Sul conto alla Mdr Stp srl, presso la filiale di Seriate della Banca Popolare di Bergamo, «sono state registrate - si legge nel documento trasmesso ai pm - le seguenti operazioni tra il 6 giugno 2019 e il 7 maggio 2020: quattordici bonifici in arrivo, per complessivi 316.727 euro disposti da una filiale di Milano del Credito Valtellinese, conto intestato a Lega per Salvini premier. Nella segnalazione si precisa che l'ente «non è cliente» della società. La causale dei versamenti, però, è «pagamento fattura».

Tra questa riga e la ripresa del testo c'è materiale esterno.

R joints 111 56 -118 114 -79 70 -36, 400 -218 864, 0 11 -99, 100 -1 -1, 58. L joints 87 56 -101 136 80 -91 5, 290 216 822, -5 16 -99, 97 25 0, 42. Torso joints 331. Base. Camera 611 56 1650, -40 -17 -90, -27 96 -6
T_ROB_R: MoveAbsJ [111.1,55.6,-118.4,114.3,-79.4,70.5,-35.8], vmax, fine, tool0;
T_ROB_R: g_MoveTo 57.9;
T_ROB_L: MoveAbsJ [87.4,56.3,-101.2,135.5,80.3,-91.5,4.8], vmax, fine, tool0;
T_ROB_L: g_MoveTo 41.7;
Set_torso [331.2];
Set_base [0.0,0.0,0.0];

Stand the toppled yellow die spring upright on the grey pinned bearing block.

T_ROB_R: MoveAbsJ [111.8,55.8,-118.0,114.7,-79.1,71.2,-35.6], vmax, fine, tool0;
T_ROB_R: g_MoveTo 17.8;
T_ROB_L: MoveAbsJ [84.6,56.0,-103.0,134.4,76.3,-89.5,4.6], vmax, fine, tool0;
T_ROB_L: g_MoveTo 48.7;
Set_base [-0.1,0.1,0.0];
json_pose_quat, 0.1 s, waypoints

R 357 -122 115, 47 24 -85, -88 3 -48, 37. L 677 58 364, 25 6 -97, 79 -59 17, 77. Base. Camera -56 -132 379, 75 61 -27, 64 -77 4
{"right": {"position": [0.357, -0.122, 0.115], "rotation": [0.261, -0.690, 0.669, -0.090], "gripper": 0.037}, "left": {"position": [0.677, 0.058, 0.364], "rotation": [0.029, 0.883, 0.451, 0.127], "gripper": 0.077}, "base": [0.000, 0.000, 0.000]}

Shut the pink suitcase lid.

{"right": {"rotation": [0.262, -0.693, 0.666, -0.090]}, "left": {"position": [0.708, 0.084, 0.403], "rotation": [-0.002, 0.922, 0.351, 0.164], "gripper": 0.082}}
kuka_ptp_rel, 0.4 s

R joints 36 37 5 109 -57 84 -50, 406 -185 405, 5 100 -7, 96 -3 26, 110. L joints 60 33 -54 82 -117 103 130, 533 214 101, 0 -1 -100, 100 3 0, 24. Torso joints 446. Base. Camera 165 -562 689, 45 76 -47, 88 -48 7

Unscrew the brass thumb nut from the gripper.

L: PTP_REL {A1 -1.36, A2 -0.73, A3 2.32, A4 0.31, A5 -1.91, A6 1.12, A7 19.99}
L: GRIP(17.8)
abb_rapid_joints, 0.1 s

Tra il 10 giugno 2019 e il 6 maggio 2020, altri tredici bonifici arrivano sul conto della società. Totale: 123.327 euro, sono partiti dal conto Bpm di Bergamo, intestato a Lega Nord-Lega Lombarda. Nella segnalazione si precisa che il soggetto politico è cliente dello studio dei commercialisti. Anche in questo caso, nella causale si fa riferimento al pagamento di fatture. Nello stesso periodo, tra il 12 giugno al 14 maggio, la cifra di 67.198 viene frammentata in dodici bonifici che partono dal conto della Bcc di Milano, intestato a Radio Padania società cooperativa, «non cliente» dello studio.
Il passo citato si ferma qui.